Elias stares at me like I’m utterly insane. He looks at the crates filled with pulsing hearts, dripping blood and quivering, then shakes his head cluelessly.

“Are you talking about the rocks?”

My jaw drops and before I can reply Amser hums inside my head. Only we can see the hearts. Emerai cannot hide anything from time. We see all the moments of a Shadow's past, what they’ve taken and tried to discard.

I swallow thickly. How is this even possible? Then again, how is anything that’s happened thus far possible?

“They may look like rocks to you… but they are hearts,” I say with a knot curling in my stomach. They thump an off-beat tune, and as I watch them, a few stop moving, turning gray and cold before dulling into what truly resembles a stone.

My heart sinks. Those must be the people dying on the front lines… or at Alkrose. I wonder how many will be left by the end of all of this and how many have already been thrown away.

Elias’s brows pull in. “Well fuck, how are we going to find mine then? They all look like fucking stones to me.”

Amser whispers, His heart is older, among the first to be stolen. It’s tucked away with the others behind that wall. I frown, not sure how my Shadow can sense all of this, but who am I to disagree with it?

“Amser says to look behind this wall.” I press my hand against the cold stones and worry the entire room will cave in if we mess with it.

Elias’s face is skeptical as black smoke pools at his feet and Velis emerges in its small feline form. Amser wisps from my veins and joins its mate. They stand side by side and let their tails tangle. My cheeks warm at the affection they so easily show for one another.

Elias’s cold, gray eyes are staring at me.

“Will your eyes regain their color when you get your heart back?” I ask. I’m not sure I want them to change.
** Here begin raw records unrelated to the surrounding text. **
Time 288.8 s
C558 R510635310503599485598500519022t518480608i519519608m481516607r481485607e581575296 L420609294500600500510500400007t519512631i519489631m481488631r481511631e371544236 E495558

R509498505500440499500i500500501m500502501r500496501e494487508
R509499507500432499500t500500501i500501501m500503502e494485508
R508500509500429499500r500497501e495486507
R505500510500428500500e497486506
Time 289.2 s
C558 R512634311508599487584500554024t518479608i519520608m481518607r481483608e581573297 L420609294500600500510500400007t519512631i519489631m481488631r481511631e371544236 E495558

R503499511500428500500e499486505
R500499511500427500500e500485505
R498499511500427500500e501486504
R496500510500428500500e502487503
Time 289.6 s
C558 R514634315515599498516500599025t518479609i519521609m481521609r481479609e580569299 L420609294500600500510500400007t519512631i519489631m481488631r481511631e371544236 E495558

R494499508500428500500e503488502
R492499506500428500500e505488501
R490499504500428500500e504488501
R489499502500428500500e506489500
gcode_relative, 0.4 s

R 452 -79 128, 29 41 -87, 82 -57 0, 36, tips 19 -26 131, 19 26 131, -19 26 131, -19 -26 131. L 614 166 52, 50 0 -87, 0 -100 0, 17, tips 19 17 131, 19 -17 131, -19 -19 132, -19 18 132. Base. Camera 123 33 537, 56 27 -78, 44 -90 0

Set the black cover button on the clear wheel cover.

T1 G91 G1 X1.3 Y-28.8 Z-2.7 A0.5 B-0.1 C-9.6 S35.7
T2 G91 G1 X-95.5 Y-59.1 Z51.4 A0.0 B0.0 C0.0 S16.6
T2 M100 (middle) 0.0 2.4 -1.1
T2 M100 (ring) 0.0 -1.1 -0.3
The gray has grown on me—it’s hard to picture his eyes any other way.

“I don’t know,” he says as he steps closer, pulling me into his arms as we stand to the side so the Shadows can dismantle the wall.

“Do you remember their color?”

“Nope.”

The Shadows both place their paws on the stones. Dark vines start to crawl up the wall and form into an arched door. The black veins look like spindles of poison, the definition of evil and rot. Velis sits on one end while Amser takes the other and they both look up at us expectantly.

“Has Velis ever done that before?”

Elias approaches the makeshift door and pushes the stone. It opens eerily. Dust and mold sting my nose. “Negative,” he says curtly as he disappears into the shadows of the secret room.

I reluctantly trail behind him and wince at the dried blood that coats the stone floor. Enough light trickles in from the cellar to see shelves lined with stones and hearts. These ones are lined up like they’re special, nothing like the piles in the crates.

Velis and Amser weave through my ankles and sit in the center of the room. Elias looks at my Shadow and asks kindly, “Which one is mine?”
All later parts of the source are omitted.